HDF5 is often used in scientific computing for this. https://en.wikipedia.org/wi...

out_of_protocol · on May 3, 2022

You can just use sqlite then. Very compact, highly popular (in different role though). Seen it used for large datasets - map tiles (millions of jpeg files). Much smaller size than zip or tar archive, indexed, fast.

P.S.

  sqlite> .mode csv
  sqlite> .import city.csv cities

d3mcfadden · on May 4, 2022

Cool, I didn't know about .mode and .import. Super handy tip.

mastax · on May 4, 2022

You can also use

    .mode csv
    .headers on
    .output file.csv

Then run a query and it gets output to file.csv.

sundarurfriend · on May 3, 2022

> This results in a truly hierarchical, filesystem-like data format. In fact, resources in an HDF5 file can be accessed using the POSIX-like syntax /path/to/resource.

That seems a whole higher level of complexity compared to CSV or the other options listed in TFA (perhaps comparable to Excel).

brandmeyer · on May 3, 2022

NetCDF4 (built on top of HDF5 largely through sub-setting) is considerably more powerful than excel/libreoffice. Its also easy to access through widely-available libraries. I frequently use the Python `netCDF4` (yes, it really is capitalized that way) library for exploratory work.

acomjean · on May 4, 2022

Single Cell RNA Seq data is often stored in Loom which is a HDF5 format.

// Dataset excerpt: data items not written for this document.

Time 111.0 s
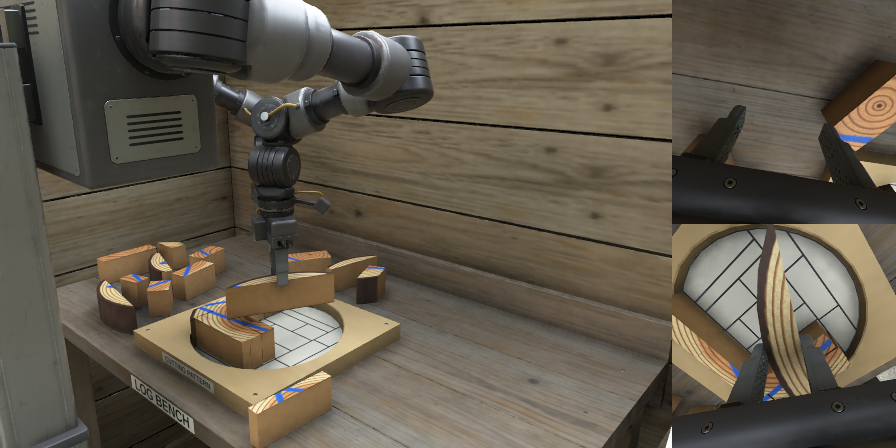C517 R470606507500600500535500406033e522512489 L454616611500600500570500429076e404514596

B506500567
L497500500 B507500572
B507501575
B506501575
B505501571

https://linnarssonlab.org/loompy/

Its a little weird at first but its a great format and has libraries in a lot of major languages. It stores a sparse matrix which cuts the size down a lot.

https://linnarssonlab.org/loompy/format/index.html

MrPowers · on May 4, 2022

HDF5 has some limitations that make it suboptimal for cloud based storage systems.

Zarr overcomes these limitations for array data and Parquet overcomes these limitations for tabular data.

noobermin · on May 4, 2022

The OP wants a text based format, he doesn't care about what is optimal.